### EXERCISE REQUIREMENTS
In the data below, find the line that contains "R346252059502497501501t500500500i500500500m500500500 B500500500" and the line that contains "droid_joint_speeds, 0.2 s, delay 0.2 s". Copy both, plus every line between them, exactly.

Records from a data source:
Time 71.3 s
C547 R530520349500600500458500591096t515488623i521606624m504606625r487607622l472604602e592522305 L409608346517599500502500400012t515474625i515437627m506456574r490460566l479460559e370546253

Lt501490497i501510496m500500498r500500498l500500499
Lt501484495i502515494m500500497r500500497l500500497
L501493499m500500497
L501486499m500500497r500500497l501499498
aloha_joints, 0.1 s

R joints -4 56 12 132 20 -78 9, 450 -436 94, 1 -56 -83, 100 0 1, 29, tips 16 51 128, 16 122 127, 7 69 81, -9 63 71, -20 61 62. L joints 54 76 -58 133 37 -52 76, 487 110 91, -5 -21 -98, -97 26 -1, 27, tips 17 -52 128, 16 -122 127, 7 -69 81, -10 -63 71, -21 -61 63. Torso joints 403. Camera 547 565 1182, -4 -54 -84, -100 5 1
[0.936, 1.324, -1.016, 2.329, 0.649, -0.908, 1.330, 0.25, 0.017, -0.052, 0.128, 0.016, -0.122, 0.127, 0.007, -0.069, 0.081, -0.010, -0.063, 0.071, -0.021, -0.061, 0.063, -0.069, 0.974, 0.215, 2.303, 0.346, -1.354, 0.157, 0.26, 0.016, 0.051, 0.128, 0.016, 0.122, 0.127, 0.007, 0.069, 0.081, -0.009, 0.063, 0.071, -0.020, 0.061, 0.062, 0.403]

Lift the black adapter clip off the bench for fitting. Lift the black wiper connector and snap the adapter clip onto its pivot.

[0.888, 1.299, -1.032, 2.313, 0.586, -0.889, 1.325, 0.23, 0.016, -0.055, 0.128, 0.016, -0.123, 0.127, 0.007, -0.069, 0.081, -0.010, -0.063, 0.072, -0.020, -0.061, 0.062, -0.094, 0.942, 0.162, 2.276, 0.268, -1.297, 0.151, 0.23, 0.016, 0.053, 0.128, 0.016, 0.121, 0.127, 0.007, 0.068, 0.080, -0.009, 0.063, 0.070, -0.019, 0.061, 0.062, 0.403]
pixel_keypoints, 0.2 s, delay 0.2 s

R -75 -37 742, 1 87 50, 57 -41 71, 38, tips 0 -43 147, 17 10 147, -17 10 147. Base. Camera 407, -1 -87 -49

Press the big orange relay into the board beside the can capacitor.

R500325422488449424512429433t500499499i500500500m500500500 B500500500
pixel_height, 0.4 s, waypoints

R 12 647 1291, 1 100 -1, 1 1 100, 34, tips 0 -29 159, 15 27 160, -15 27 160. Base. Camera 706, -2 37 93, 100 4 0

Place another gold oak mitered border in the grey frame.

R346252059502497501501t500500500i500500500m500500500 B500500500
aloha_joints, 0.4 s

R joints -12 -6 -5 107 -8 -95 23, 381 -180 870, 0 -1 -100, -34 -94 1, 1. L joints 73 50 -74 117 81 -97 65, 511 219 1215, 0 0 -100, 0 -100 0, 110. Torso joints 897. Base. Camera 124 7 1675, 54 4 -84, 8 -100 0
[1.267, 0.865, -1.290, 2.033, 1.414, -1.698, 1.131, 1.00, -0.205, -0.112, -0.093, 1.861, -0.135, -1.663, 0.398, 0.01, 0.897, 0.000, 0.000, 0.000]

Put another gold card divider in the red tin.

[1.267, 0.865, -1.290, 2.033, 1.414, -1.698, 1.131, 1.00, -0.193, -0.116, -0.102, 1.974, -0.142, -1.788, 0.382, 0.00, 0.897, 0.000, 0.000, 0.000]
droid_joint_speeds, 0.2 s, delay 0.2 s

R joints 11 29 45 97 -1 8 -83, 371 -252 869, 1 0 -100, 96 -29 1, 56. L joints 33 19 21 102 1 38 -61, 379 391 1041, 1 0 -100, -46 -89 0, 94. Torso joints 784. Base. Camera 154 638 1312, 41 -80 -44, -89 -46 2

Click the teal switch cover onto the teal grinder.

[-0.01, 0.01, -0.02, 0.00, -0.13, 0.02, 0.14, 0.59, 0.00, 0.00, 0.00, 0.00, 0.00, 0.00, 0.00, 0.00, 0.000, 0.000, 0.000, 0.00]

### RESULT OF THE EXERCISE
R346252059502497501501t500500500i500500500m500500500 B500500500
aloha_joints, 0.4 s

R joints -12 -6 -5 107 -8 -95 23, 381 -180 870, 0 -1 -100, -34 -94 1, 1. L joints 73 50 -74 117 81 -97 65, 511 219 1215, 0 0 -100, 0 -100 0, 110. Torso joints 897. Base. Camera 124 7 1675, 54 4 -84, 8 -100 0
[1.267, 0.865, -1.290, 2.033, 1.414, -1.698, 1.131, 1.00, -0.205, -0.112, -0.093, 1.861, -0.135, -1.663, 0.398, 0.01, 0.897, 0.000, 0.000, 0.000]

Put another gold card divider in the red tin.

[1.267, 0.865, -1.290, 2.033, 1.414, -1.698, 1.131, 1.00, -0.193, -0.116, -0.102, 1.974, -0.142, -1.788, 0.382, 0.00, 0.897, 0.000, 0.000, 0.000]
droid_joint_speeds, 0.2 s, delay 0.2 s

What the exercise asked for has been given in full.